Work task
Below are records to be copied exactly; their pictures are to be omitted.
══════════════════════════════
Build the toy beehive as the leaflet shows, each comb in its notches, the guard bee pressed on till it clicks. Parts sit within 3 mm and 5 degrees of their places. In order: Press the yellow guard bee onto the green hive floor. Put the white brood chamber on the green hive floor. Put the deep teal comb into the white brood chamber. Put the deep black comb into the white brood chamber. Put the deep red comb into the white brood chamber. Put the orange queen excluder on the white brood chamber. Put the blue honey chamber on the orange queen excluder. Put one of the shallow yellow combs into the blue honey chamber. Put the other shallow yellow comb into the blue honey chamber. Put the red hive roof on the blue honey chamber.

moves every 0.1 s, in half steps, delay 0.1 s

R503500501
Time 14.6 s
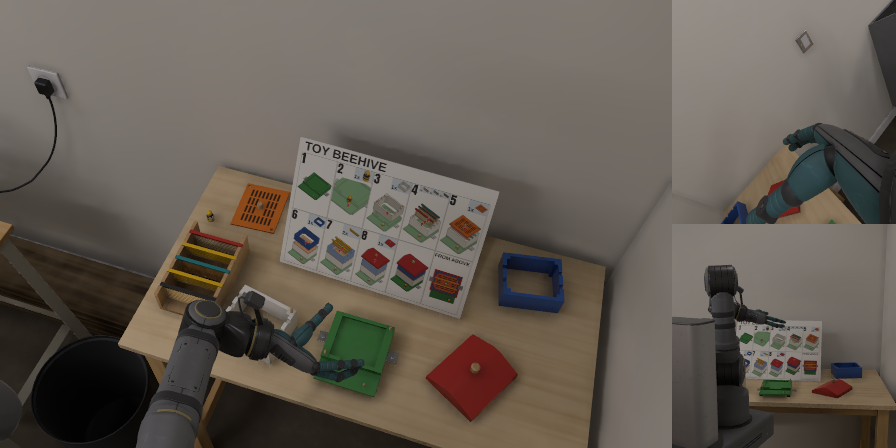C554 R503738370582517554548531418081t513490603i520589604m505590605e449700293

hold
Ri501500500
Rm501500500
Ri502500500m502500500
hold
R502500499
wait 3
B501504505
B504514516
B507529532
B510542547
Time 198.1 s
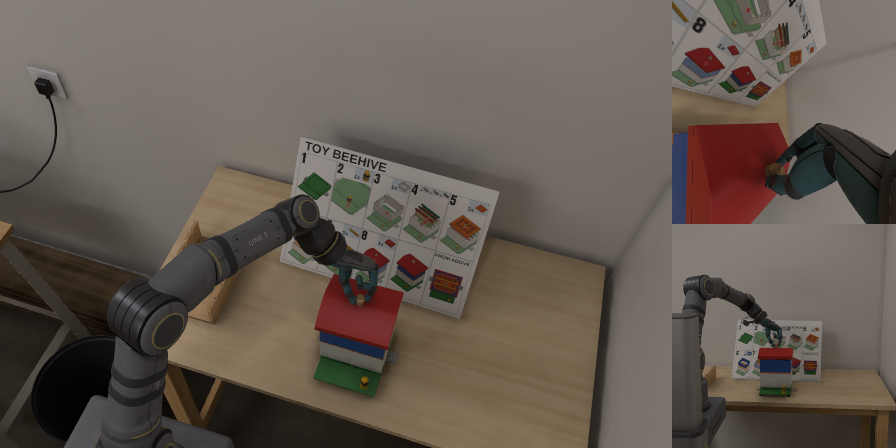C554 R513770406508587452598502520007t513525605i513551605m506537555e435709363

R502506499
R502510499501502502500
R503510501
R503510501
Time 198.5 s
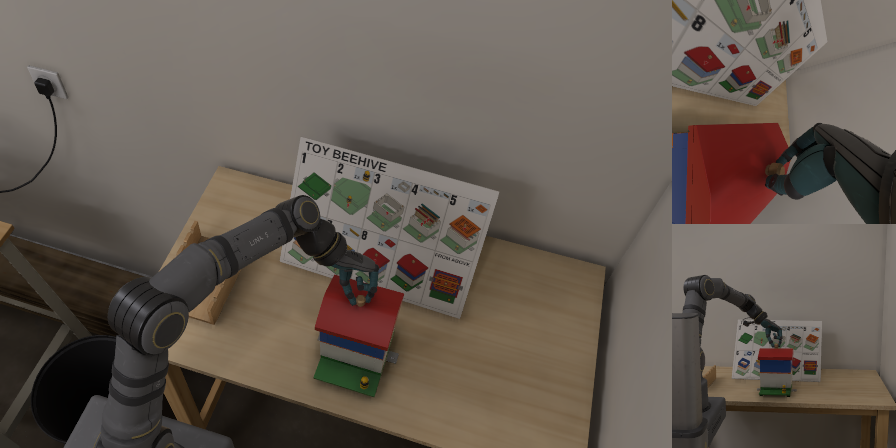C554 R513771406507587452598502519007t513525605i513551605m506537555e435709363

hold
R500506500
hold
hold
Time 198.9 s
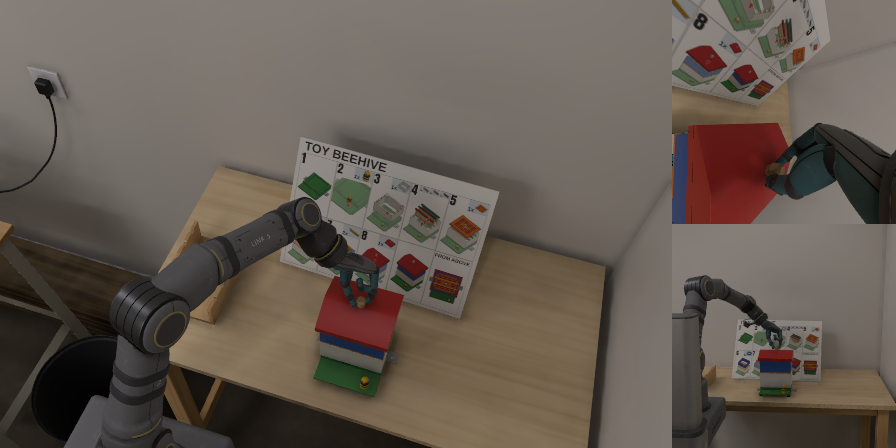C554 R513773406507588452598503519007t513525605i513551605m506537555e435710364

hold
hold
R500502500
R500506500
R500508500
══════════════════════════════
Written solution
Build the toy beehive as the leaflet shows, each comb in its notches, the guard bee pressed on till it clicks. Parts sit within 3 mm and 5 degrees of their places. In order: Press the yellow guard bee onto the green hive floor. Put the white brood chamber on the green hive floor. Put the deep teal comb into the white brood chamber. Put the deep black comb into the white brood chamber. Put the deep red comb into the white brood chamber. Put the orange queen excluder on the white brood chamber. Put the blue honey chamber on the orange queen excluder. Put one of the shallow yellow combs into the blue honey chamber. Put the other shallow yellow comb into the blue honey chamber. Put the red hive roof on the blue honey chamber.

moves every 0.1 s, in half steps, delay 0.1 s

R503500501
Time 14.6 s
C554 R503738370582517554548531418081t513490603i520589604m505590605e449700293

hold
Ri501500500
Rm501500500
Ri502500500m502500500
hold
R502500499
wait 3
B501504505
B504514516
B507529532
B510542547
Time 198.1 s
C554 R513770406508587452598502520007t513525605i513551605m506537555e435709363

R502506499
R502510499501502502500
R503510501
R503510501
Time 198.5 s
C554 R513771406507587452598502519007t513525605i513551605m506537555e435709363

hold
R500506500
hold
hold
Time 198.9 s
C554 R513773406507588452598503519007t513525605i513551605m506537555e435710364

hold
hold
R500502500
R500506500
R500508500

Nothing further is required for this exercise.